Exponential asymptotics for line solitons in two-dimensional periodic potentials

TL;DR

This paper develops an exponential asymptotics theory for line solitons in two-dimensional periodic potentials, revealing bifurcation behaviors and constructing multi-line-soliton states with analytical and numerical validation.

Contribution

It introduces a direct exponential asymptotics method for 2D problems, overcoming recurrence relation limitations and analyzing soliton bifurcations from Bloch-band edges and interior points.

Findings

Line solitons bifurcate from every Bloch-band edge for rational slopes.

Two line-soliton families exist for each rational slope.

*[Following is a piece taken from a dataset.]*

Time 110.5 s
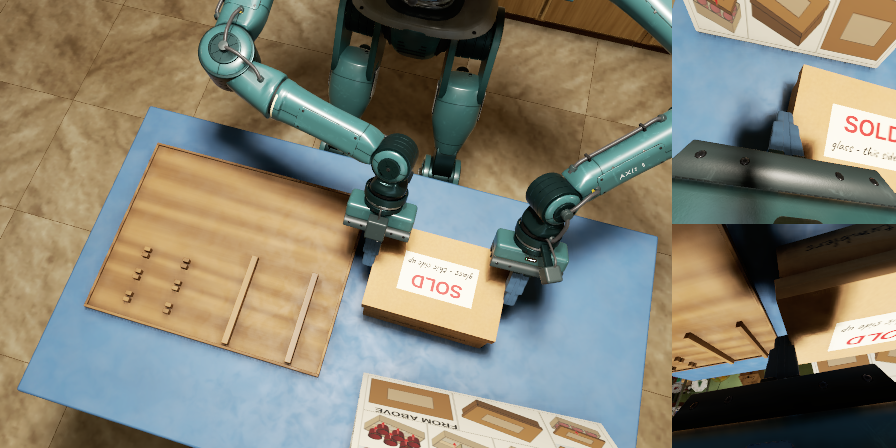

A countable set of multi-line-soliton bound states can be analytically constructed.

Abstract

As a first step toward a fully two-dimensional asymptotic theory for the bifurcation of solitons from infinitesimal continuous waves, an analytical theory is presented for line solitons, whose envelope varies only along one direction, in general two-dimensional periodic potentials. For this two-dimensional problem, it is no longer viable to rely on a certain recurrence relation for going beyond all orders of the usual multi-scale perturbation expansion, a key step of the exponential asymptotics procedure previously used for solitons in one-dimensional problems. Instead, we propose a more direct treatment which not only overcomes the recurrence-relation limitation, but also simplifies the exponential asymptotics process. Using this modified technique, we show that line solitons with any rational line slopes bifurcate out from every Bloch-band edge; and for each rational slope, two line-soliton families exist. Furthermore, line solitons can bifurcate from interior points of Bloch bands as well, but such line solitons exist only for a couple of special line angles due to resonance with the Bloch bands. In addition, we show that a countable set of multi-line-soliton bound states can be constructed analytically. The analytical predictions are compared with numerical results for both symmetric and asymmetric potentials, and good agreement is obtained.